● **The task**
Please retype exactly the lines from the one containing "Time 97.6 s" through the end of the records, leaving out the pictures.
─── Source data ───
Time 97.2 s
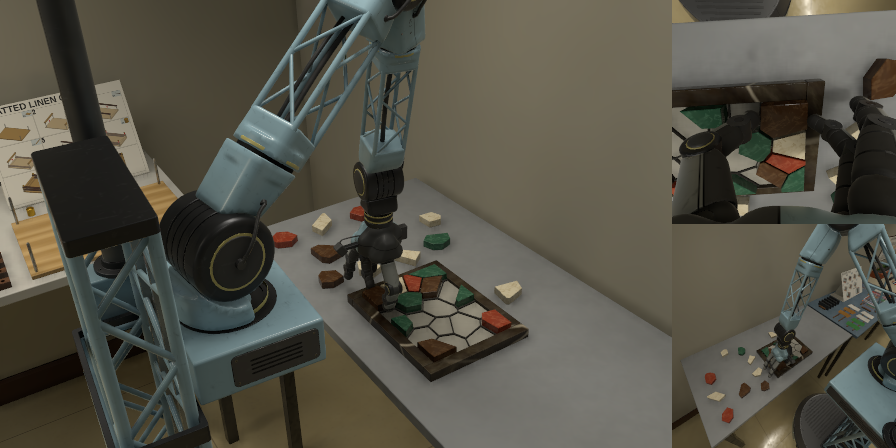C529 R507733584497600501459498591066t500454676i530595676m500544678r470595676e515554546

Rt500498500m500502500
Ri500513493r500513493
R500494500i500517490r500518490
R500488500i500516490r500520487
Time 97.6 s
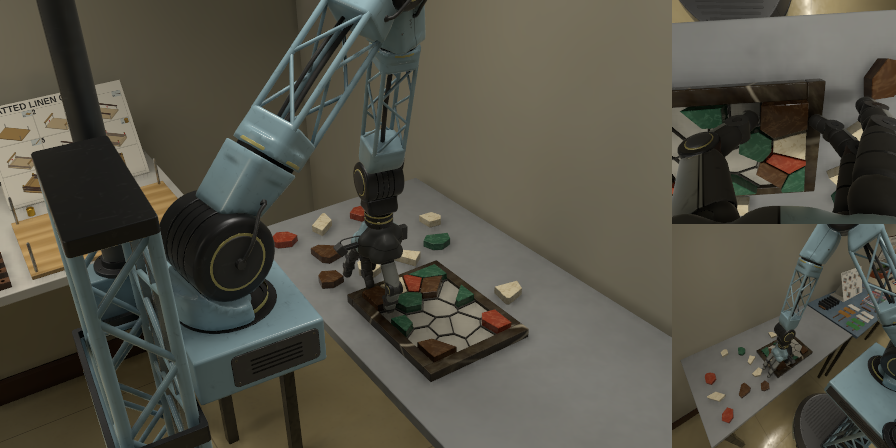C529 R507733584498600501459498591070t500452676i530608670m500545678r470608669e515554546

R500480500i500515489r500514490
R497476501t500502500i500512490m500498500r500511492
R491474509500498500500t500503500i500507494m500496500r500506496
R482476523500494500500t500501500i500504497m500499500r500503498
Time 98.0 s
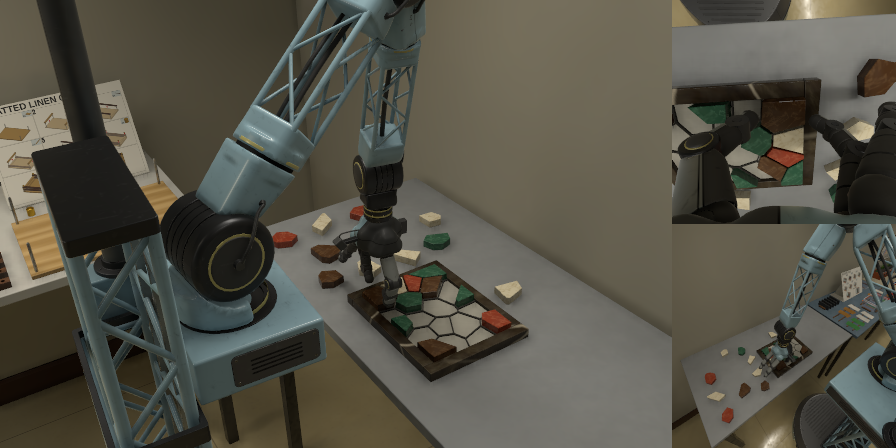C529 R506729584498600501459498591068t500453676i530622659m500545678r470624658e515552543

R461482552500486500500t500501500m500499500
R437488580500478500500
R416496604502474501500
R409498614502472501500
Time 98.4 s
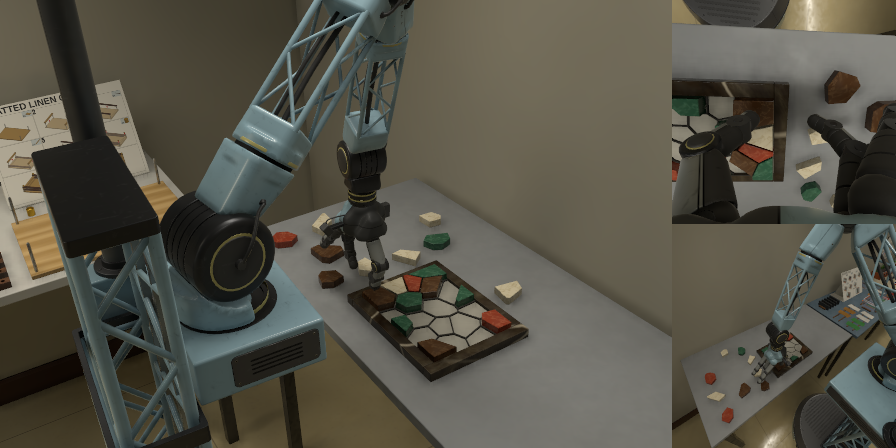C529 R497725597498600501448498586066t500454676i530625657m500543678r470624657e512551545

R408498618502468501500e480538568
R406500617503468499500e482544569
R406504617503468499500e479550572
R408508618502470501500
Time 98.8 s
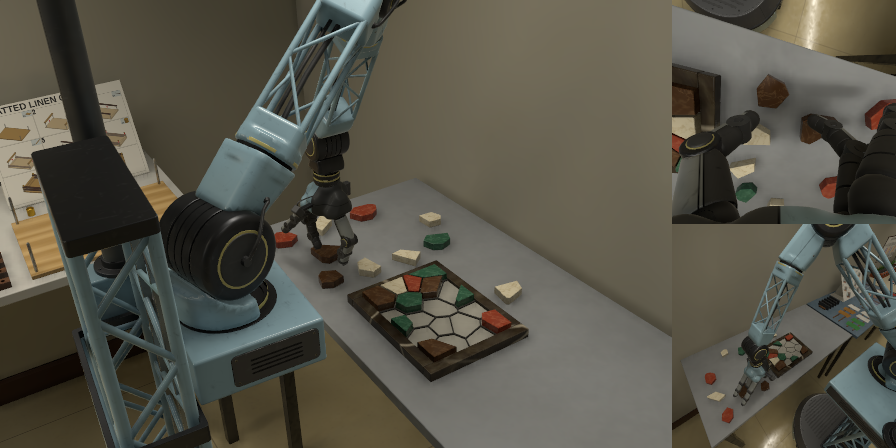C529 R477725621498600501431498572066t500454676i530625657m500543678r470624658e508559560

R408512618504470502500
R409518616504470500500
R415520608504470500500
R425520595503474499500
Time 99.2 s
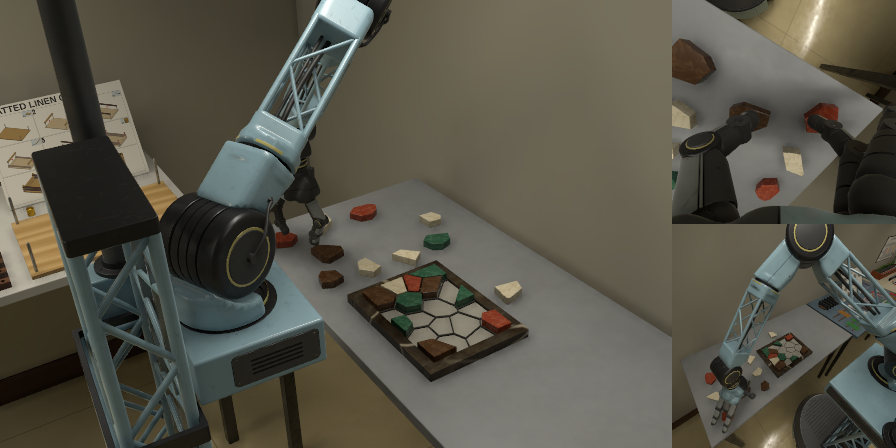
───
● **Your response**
Time 97.6 s
C529 R507733584498600501459498591070t500452676i530608670m500545678r470608669e515554546

R500480500i500515489r500514490
R497476501t500502500i500512490m500498500r500511492
R491474509500498500500t500503500i500507494m500496500r500506496
R482476523500494500500t500501500i500504497m500499500r500503498
Time 98.0 s
C529 R506729584498600501459498591068t500453676i530622659m500545678r470624658e515552543

R461482552500486500500t500501500m500499500
R437488580500478500500
R416496604502474501500
R409498614502472501500
Time 98.4 s
C529 R497725597498600501448498586066t500454676i530625657m500543678r470624657e512551545

R408498618502468501500e480538568
R406500617503468499500e482544569
R406504617503468499500e479550572
R408508618502470501500
Time 98.8 s
C529 R477725621498600501431498572066t500454676i530625657m500543678r470624658e508559560

R408512618504470502500
R409518616504470500500
R415520608504470500500
R425520595503474499500
Time 99.2 s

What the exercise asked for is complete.